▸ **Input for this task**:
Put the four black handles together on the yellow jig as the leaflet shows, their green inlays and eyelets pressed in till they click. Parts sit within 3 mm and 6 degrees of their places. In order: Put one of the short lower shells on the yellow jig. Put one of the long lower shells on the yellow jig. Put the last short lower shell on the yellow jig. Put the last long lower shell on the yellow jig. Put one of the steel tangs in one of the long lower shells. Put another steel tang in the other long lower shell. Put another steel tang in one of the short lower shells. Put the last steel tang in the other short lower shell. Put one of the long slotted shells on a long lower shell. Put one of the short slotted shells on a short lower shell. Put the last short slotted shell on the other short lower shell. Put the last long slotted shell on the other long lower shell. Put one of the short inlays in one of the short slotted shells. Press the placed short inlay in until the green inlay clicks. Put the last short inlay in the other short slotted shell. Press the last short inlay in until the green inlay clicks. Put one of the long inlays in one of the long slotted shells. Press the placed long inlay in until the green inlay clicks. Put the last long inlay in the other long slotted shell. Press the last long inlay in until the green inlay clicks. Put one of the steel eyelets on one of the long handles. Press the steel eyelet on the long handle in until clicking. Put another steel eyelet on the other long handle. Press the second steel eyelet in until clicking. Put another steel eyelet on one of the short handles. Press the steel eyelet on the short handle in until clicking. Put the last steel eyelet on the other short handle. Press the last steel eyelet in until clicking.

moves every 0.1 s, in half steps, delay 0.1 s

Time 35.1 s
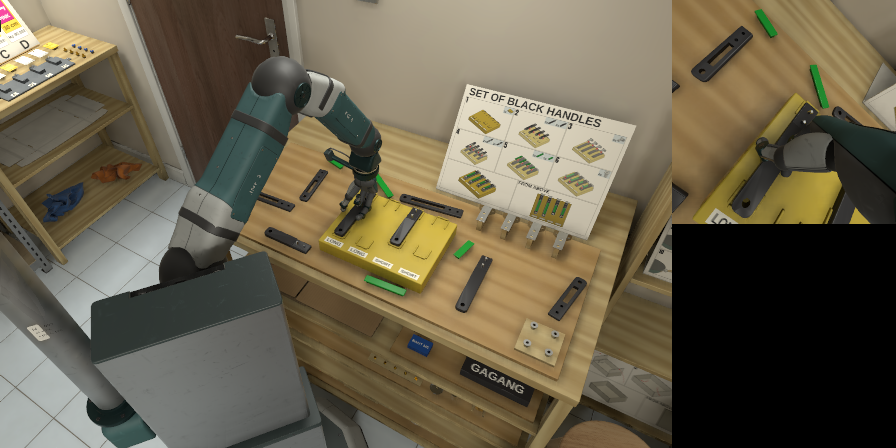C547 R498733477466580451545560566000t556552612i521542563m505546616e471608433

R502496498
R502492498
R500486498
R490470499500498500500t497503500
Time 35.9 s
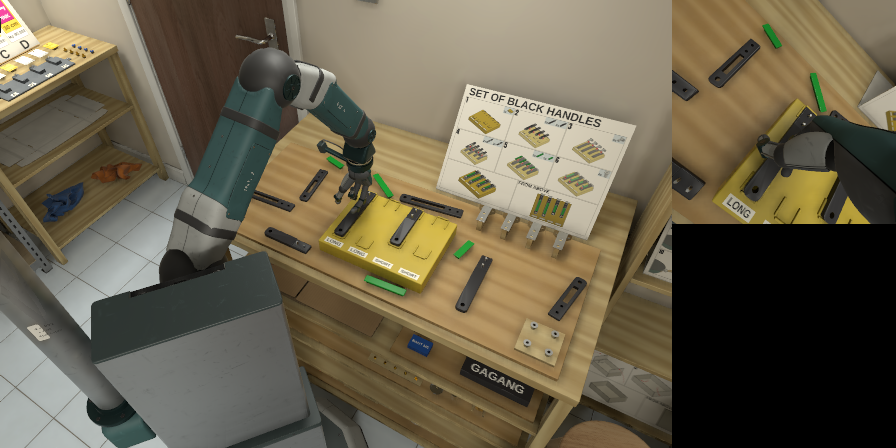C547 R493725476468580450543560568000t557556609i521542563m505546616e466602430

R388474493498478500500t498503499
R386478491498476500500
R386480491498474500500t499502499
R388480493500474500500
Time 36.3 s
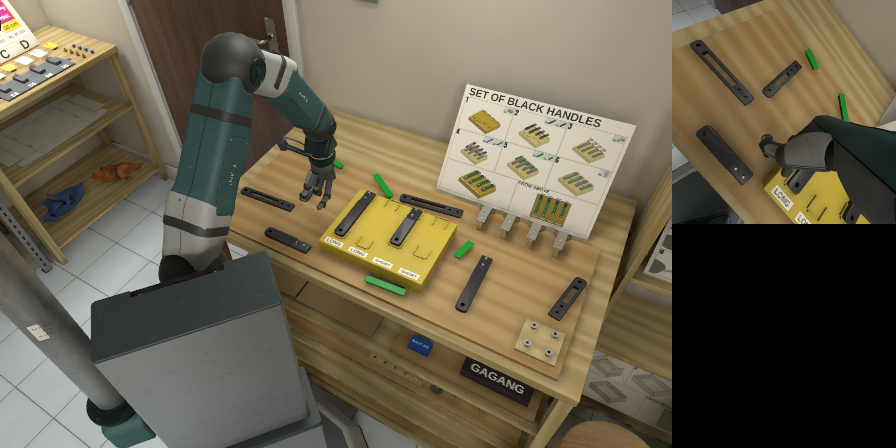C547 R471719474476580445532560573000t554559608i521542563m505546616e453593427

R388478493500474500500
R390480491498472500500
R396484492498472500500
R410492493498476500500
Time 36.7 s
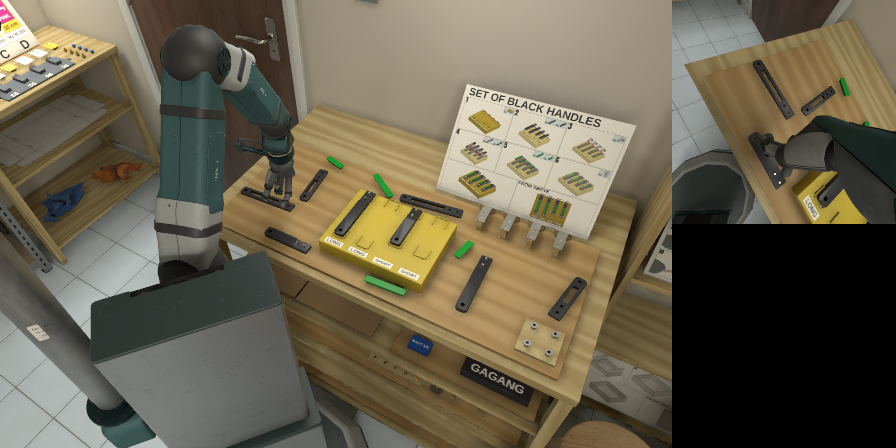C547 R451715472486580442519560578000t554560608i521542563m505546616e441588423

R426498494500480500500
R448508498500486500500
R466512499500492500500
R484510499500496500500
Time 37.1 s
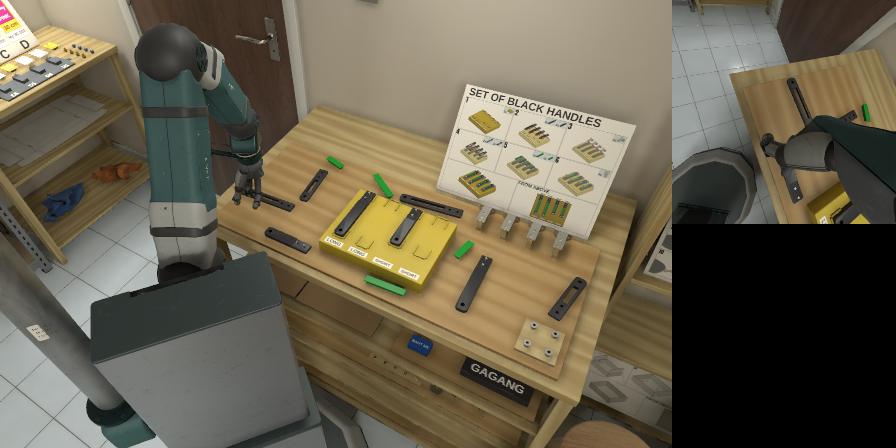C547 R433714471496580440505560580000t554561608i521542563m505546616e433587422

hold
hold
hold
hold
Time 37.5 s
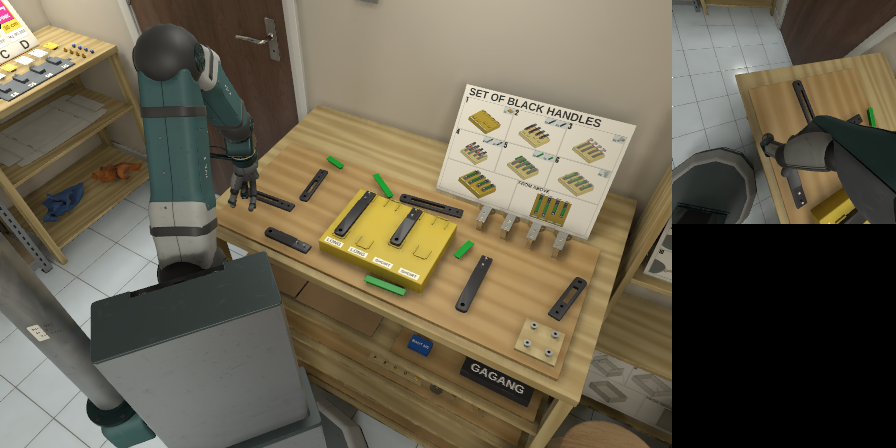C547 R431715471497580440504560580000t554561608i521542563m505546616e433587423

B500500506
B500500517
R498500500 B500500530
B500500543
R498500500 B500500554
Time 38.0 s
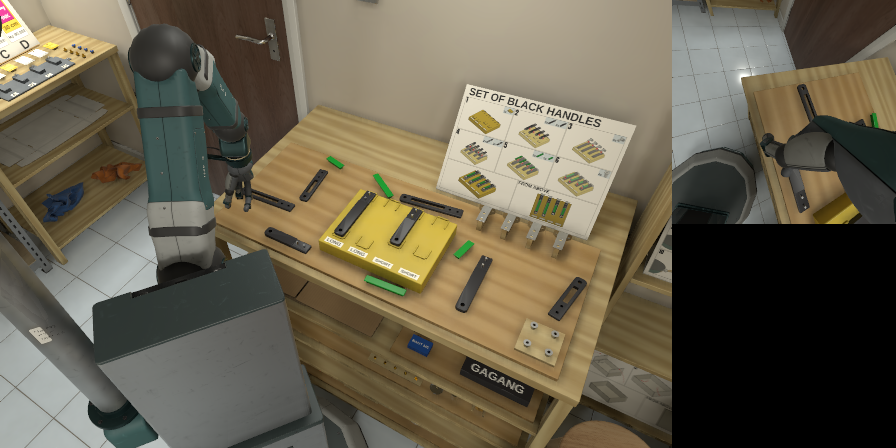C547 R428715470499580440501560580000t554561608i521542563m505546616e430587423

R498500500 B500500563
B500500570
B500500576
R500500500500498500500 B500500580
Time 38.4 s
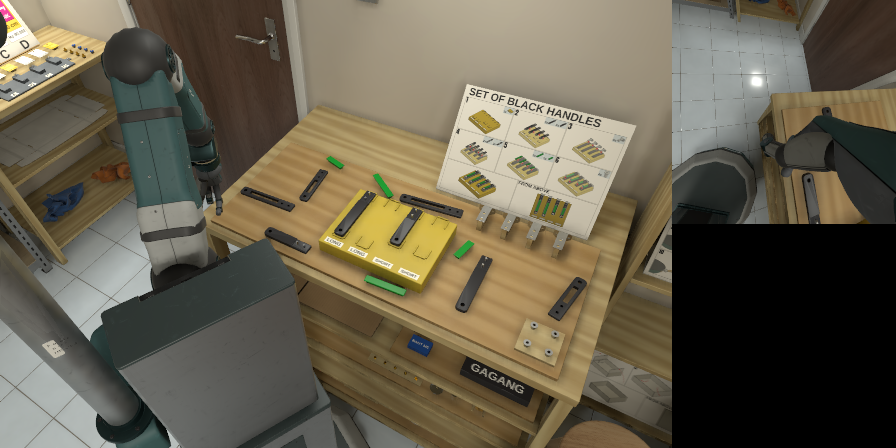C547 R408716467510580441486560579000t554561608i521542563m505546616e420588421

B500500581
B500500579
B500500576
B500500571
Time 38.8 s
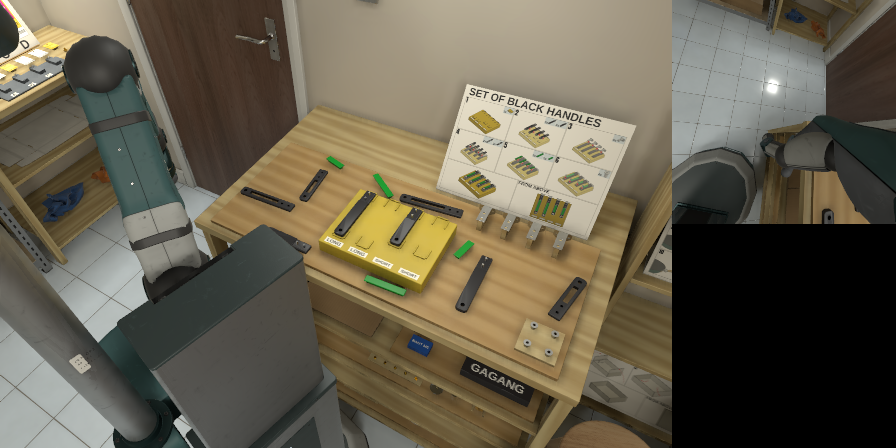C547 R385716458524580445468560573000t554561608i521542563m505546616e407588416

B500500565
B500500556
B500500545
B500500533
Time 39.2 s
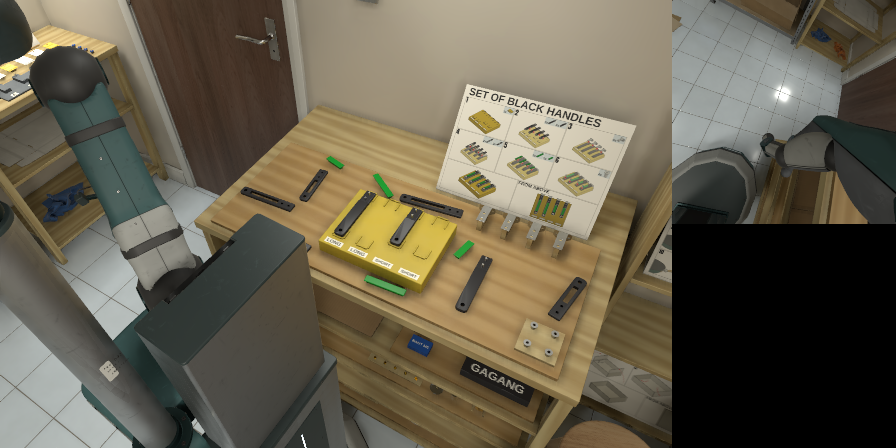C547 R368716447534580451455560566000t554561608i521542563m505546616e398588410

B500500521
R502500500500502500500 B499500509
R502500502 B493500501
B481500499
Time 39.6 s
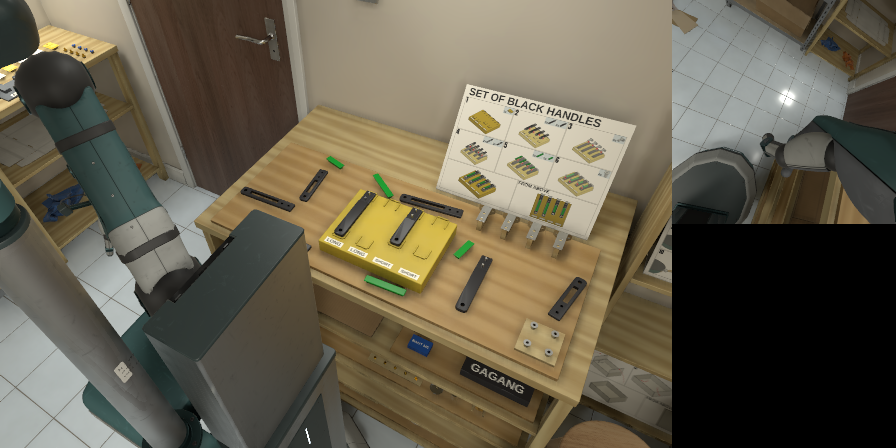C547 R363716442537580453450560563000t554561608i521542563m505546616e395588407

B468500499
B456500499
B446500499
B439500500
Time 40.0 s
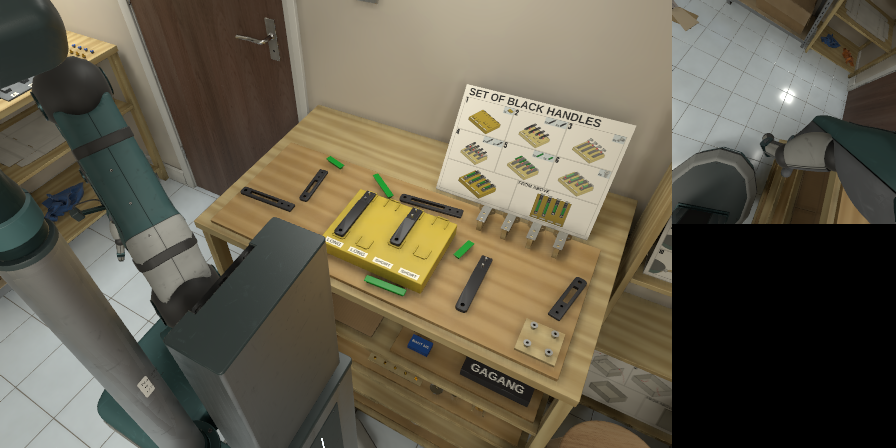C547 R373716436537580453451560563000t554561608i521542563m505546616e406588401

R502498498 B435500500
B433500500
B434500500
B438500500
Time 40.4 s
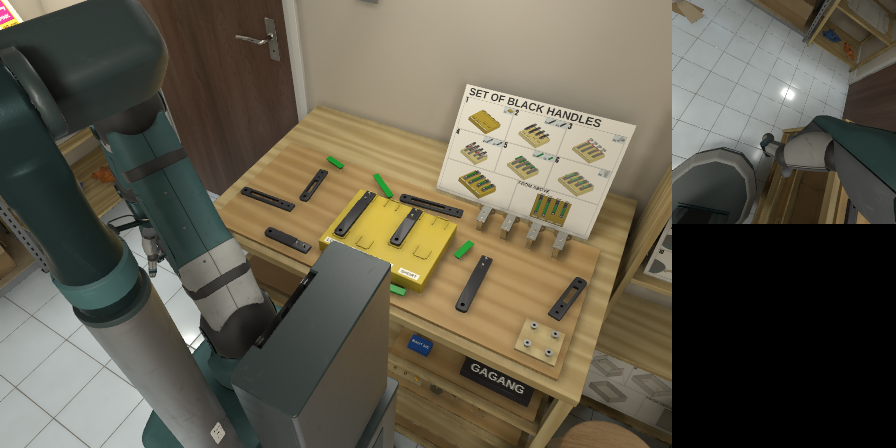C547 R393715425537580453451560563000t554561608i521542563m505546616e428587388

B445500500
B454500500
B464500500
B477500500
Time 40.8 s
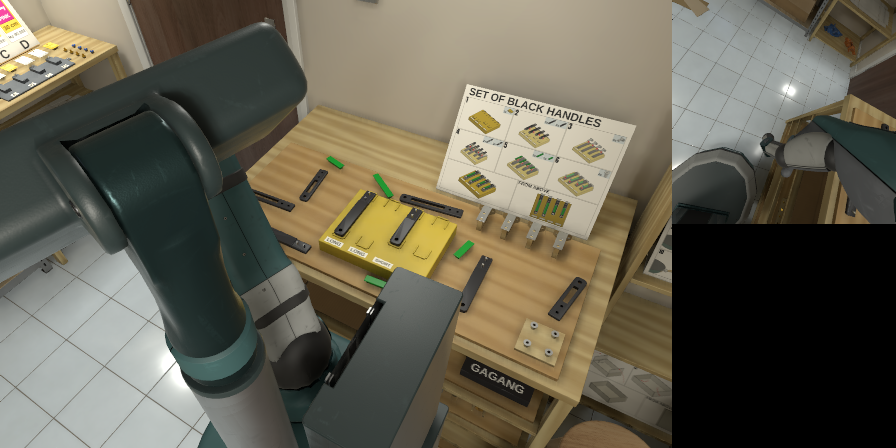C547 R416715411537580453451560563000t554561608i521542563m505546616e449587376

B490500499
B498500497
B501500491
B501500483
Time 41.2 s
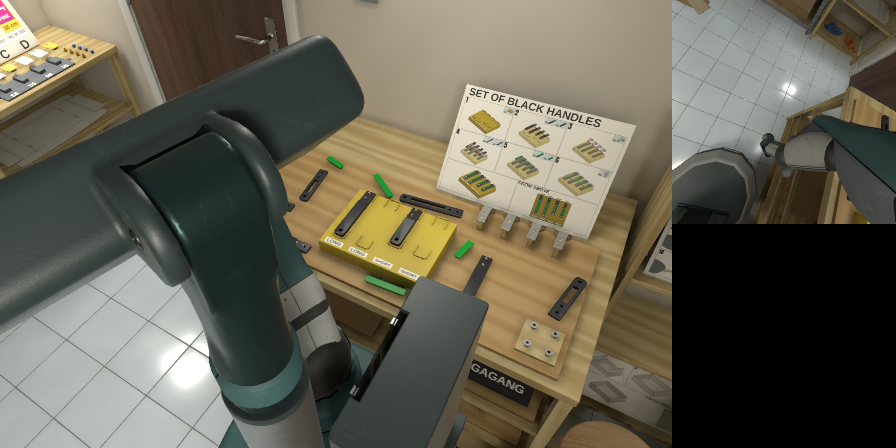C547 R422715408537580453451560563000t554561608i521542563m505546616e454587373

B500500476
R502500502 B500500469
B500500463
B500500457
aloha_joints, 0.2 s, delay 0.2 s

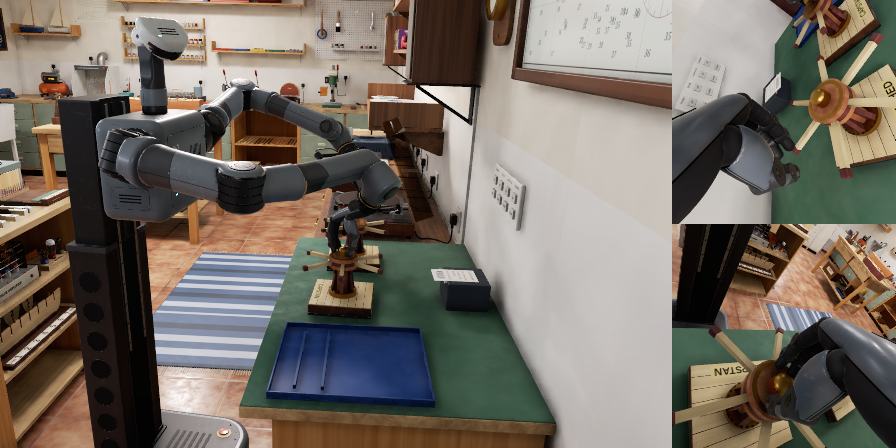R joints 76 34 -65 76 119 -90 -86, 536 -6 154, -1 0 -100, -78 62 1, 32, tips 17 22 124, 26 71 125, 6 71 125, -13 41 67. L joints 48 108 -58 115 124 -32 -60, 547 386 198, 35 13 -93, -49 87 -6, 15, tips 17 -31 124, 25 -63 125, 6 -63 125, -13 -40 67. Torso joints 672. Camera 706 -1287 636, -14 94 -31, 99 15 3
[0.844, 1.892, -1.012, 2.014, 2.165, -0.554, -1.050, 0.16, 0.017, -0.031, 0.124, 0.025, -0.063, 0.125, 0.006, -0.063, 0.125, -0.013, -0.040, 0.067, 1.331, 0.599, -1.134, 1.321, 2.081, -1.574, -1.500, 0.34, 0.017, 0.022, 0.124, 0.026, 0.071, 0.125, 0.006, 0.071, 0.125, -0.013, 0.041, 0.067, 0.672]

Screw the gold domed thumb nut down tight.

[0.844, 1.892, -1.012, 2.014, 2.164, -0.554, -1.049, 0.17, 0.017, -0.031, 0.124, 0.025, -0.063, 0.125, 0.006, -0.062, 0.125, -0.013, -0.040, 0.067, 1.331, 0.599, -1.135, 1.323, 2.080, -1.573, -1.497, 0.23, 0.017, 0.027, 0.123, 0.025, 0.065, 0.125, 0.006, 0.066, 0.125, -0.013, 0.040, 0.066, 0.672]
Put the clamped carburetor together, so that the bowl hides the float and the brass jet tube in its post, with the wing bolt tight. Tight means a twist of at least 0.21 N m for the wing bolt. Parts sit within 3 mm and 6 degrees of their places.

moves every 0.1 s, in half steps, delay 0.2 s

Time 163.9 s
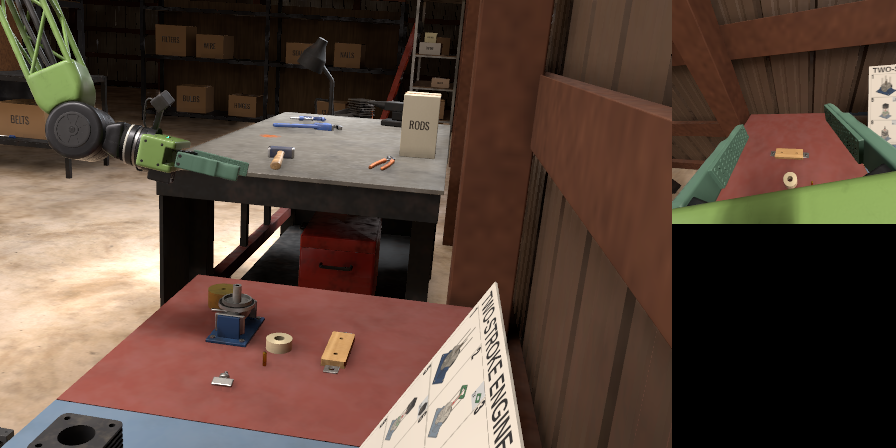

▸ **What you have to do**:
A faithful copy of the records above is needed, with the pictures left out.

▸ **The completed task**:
Put the four black handles together on the yellow jig as the leaflet shows, their green inlays and eyelets pressed in till they click. Parts sit within 3 mm and 6 degrees of their places. In order: Put one of the short lower shells on the yellow jig. Put one of the long lower shells on the yellow jig. Put the last short lower shell on the yellow jig. Put the last long lower shell on the yellow jig. Put one of the steel tangs in one of the long lower shells. Put another steel tang in the other long lower shell. Put another steel tang in one of the short lower shells. Put the last steel tang in the other short lower shell. Put one of the long slotted shells on a long lower shell. Put one of the short slotted shells on a short lower shell. Put the last short slotted shell on the other short lower shell. Put the last long slotted shell on the other long lower shell. Put one of the short inlays in one of the short slotted shells. Press the placed short inlay in until the green inlay clicks. Put the last short inlay in the other short slotted shell. Press the last short inlay in until the green inlay clicks. Put one of the long inlays in one of the long slotted shells. Press the placed long inlay in until the green inlay clicks. Put the last long inlay in the other long slotted shell. Press the last long inlay in until the green inlay clicks. Put one of the steel eyelets on one of the long handles. Press the steel eyelet on the long handle in until clicking. Put another steel eyelet on the other long handle. Press the second steel eyelet in until clicking. Put another steel eyelet on one of the short handles. Press the steel eyelet on the short handle in until clicking. Put the last steel eyelet on the other short handle. Press the last steel eyelet in until clicking.

moves every 0.1 s, in half steps, delay 0.1 s

Time 35.1 s
C547 R498733477466580451545560566000t556552612i521542563m505546616e471608433

R502496498
R502492498
R500486498
R490470499500498500500t497503500
Time 35.9 s
C547 R493725476468580450543560568000t557556609i521542563m505546616e466602430

R388474493498478500500t498503499
R386478491498476500500
R386480491498474500500t499502499
R388480493500474500500
Time 36.3 s
C547 R471719474476580445532560573000t554559608i521542563m505546616e453593427

R388478493500474500500
R390480491498472500500
R396484492498472500500
R410492493498476500500
Time 36.7 s
C547 R451715472486580442519560578000t554560608i521542563m505546616e441588423

R426498494500480500500
R448508498500486500500
R466512499500492500500
R484510499500496500500
Time 37.1 s
C547 R433714471496580440505560580000t554561608i521542563m505546616e433587422

hold
hold
hold
hold
Time 37.5 s
C547 R431715471497580440504560580000t554561608i521542563m505546616e433587423

B500500506
B500500517
R498500500 B500500530
B500500543
R498500500 B500500554
Time 38.0 s
C547 R428715470499580440501560580000t554561608i521542563m505546616e430587423

R498500500 B500500563
B500500570
B500500576
R500500500500498500500 B500500580
Time 38.4 s
C547 R408716467510580441486560579000t554561608i521542563m505546616e420588421

B500500581
B500500579
B500500576
B500500571
Time 38.8 s
C547 R385716458524580445468560573000t554561608i521542563m505546616e407588416

B500500565
B500500556
B500500545
B500500533
Time 39.2 s
C547 R368716447534580451455560566000t554561608i521542563m505546616e398588410

B500500521
R502500500500502500500 B499500509
R502500502 B493500501
B481500499
Time 39.6 s
C547 R363716442537580453450560563000t554561608i521542563m505546616e395588407

B468500499
B456500499
B446500499
B439500500
Time 40.0 s
C547 R373716436537580453451560563000t554561608i521542563m505546616e406588401

R502498498 B435500500
B433500500
B434500500
B438500500
Time 40.4 s
C547 R393715425537580453451560563000t554561608i521542563m505546616e428587388

B445500500
B454500500
B464500500
B477500500
Time 40.8 s
C547 R416715411537580453451560563000t554561608i521542563m505546616e449587376

B490500499
B498500497
B501500491
B501500483
Time 41.2 s
C547 R422715408537580453451560563000t554561608i521542563m505546616e454587373

B500500476
R502500502 B500500469
B500500463
B500500457
aloha_joints, 0.2 s, delay 0.2 s

R joints 76 34 -65 76 119 -90 -86, 536 -6 154, -1 0 -100, -78 62 1, 32, tips 17 22 124, 26 71 125, 6 71 125, -13 41 67. L joints 48 108 -58 115 124 -32 -60, 547 386 198, 35 13 -93, -49 87 -6, 15, tips 17 -31 124, 25 -63 125, 6 -63 125, -13 -40 67. Torso joints 672. Camera 706 -1287 636, -14 94 -31, 99 15 3
[0.844, 1.892, -1.012, 2.014, 2.165, -0.554, -1.050, 0.16, 0.017, -0.031, 0.124, 0.025, -0.063, 0.125, 0.006, -0.063, 0.125, -0.013, -0.040, 0.067, 1.331, 0.599, -1.134, 1.321, 2.081, -1.574, -1.500, 0.34, 0.017, 0.022, 0.124, 0.026, 0.071, 0.125, 0.006, 0.071, 0.125, -0.013, 0.041, 0.067, 0.672]

Screw the gold domed thumb nut down tight.

[0.844, 1.892, -1.012, 2.014, 2.164, -0.554, -1.049, 0.17, 0.017, -0.031, 0.124, 0.025, -0.063, 0.125, 0.006, -0.062, 0.125, -0.013, -0.040, 0.067, 1.331, 0.599, -1.135, 1.323, 2.080, -1.573, -1.497, 0.23, 0.017, 0.027, 0.123, 0.025, 0.065, 0.125, 0.006, 0.066, 0.125, -0.013, 0.040, 0.066, 0.672]
Put the clamped carburetor together, so that the bowl hides the float and the brass jet tube in its post, with the wing bolt tight. Tight means a twist of at least 0.21 N m for the wing bolt. Parts sit within 3 mm and 6 degrees of their places.

moves every 0.1 s, in half steps, delay 0.2 s

Time 163.9 s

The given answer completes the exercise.